Quotas connect into the system primarily as an adjunct to the allocation routines. When a new block is requested from the allocation routines, the request is first validated by the quota system with the following steps:

1.  If there is a user quota associated with the file, the quota system consults the quota associated with the owner of the file. If the owner has reached or exceeded their limit, the request is denied.

2.  If there is a group quota associated with the file, the quota system consults the quota associated with the group of the file. If the group has reached or exceeded its limit, the request is denied.

3.  If the quota tests pass, the request is permitted and is added to the usage statistics for the file.

When either a user or group quota would be exceeded, the allocator returns a failure as though the filesystem were full. The kernel propagates this error up to the process doing the write system call.

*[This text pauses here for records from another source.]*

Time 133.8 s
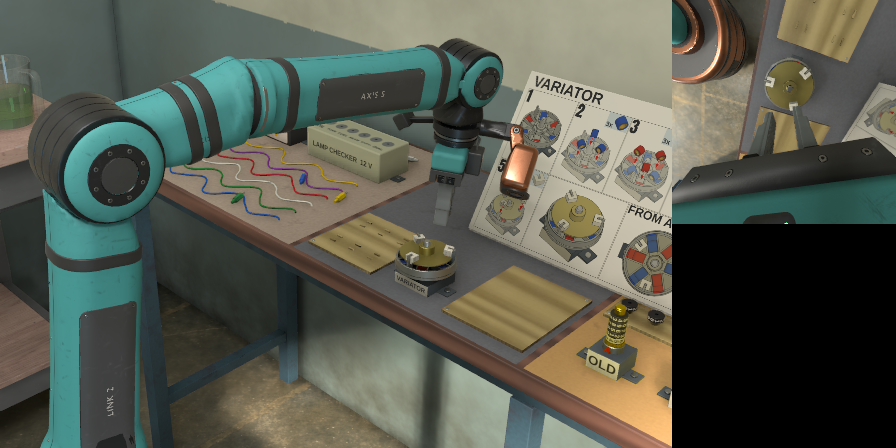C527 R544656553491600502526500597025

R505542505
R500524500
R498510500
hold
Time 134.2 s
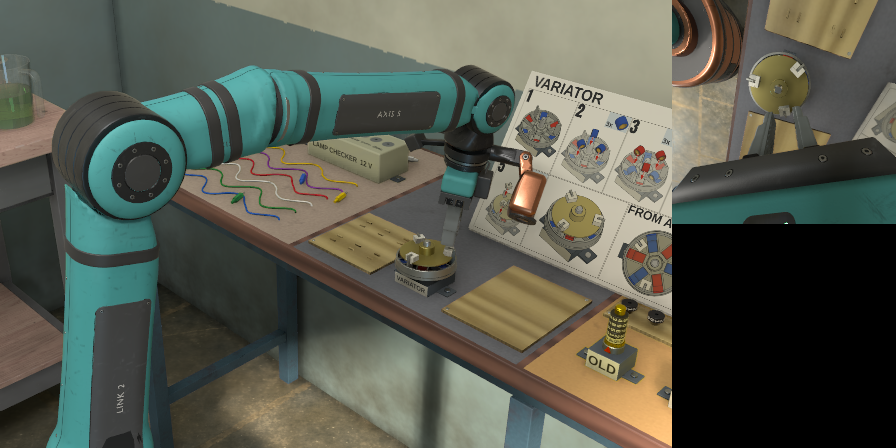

Quotas are assigned to a filesystem after it has been mounted. A system call associates a file containing the quotas with the mounted filesystem. By convention, the file with user quotas is named quota.user, and the file with group quotas is named quota.group. These files typically reside either in the root of the mounted filesystem or in the /var/quotas directory. For each quota to be imposed, the system opens the appropriate quota file and holds a reference to it in the mount-table entry associated with the mounted filesystem. Figure 7.9 shows the mount-table reference. Here, the root filesystem has a quota on users, but has none on groups. The /usr filesystem has quotas imposed on both users and groups. As quotas for different users or groups are needed, they are taken from the appropriate quota file.

Quota files are maintained as an array of quota records indexed by user or group identifiers; Fig. 7.10 shows a typical record in a user quota file. To find the quota for user identifier i, the system seeks to location i X sizeof (quota structure) in the quota file and reads the quota structure at that location. Each quota structure contains the limits imposed on the user for the associated filesystem. These limits include the hard and soft limits on the number of blocks and inodes that the user may have, the number of blocks and inodes that the user currently has allocated, and the amount of time that the user has remaining before the soft limit is enforced as the hard limit. The group quota file works in the same way, except that it is indexed by group identifier.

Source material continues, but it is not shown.